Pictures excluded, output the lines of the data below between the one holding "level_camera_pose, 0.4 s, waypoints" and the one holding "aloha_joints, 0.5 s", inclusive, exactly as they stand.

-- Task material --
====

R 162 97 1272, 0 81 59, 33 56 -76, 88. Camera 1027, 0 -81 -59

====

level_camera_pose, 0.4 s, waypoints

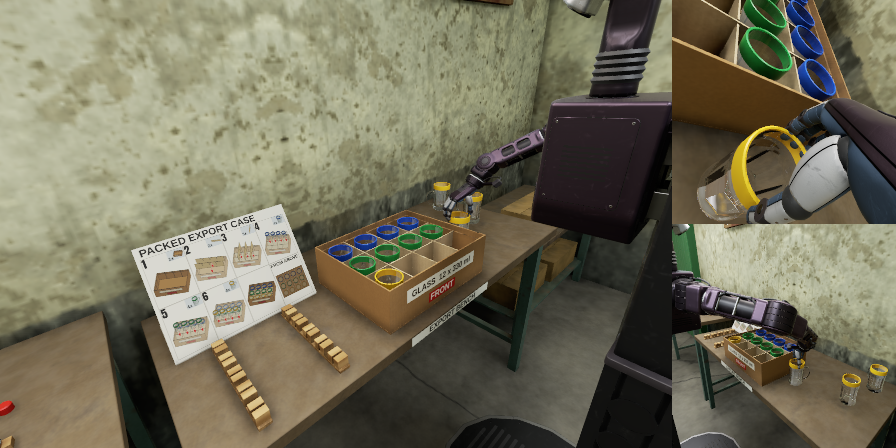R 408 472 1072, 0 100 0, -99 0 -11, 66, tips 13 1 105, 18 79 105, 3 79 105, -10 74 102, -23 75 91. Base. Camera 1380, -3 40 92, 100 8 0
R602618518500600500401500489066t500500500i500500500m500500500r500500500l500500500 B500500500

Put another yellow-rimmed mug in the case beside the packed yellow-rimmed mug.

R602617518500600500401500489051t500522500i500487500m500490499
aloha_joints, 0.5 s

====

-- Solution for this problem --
level_camera_pose, 0.4 s, waypoints

R 408 472 1072, 0 100 0, -99 0 -11, 66, tips 13 1 105, 18 79 105, 3 79 105, -10 74 102, -23 75 91. Base. Camera 1380, -3 40 92, 100 8 0
R602618518500600500401500489066t500500500i500500500m500500500r500500500l500500500 B500500500

Put another yellow-rimmed mug in the case beside the packed yellow-rimmed mug.

R602617518500600500401500489051t500522500i500487500m500490499
aloha_joints, 0.5 s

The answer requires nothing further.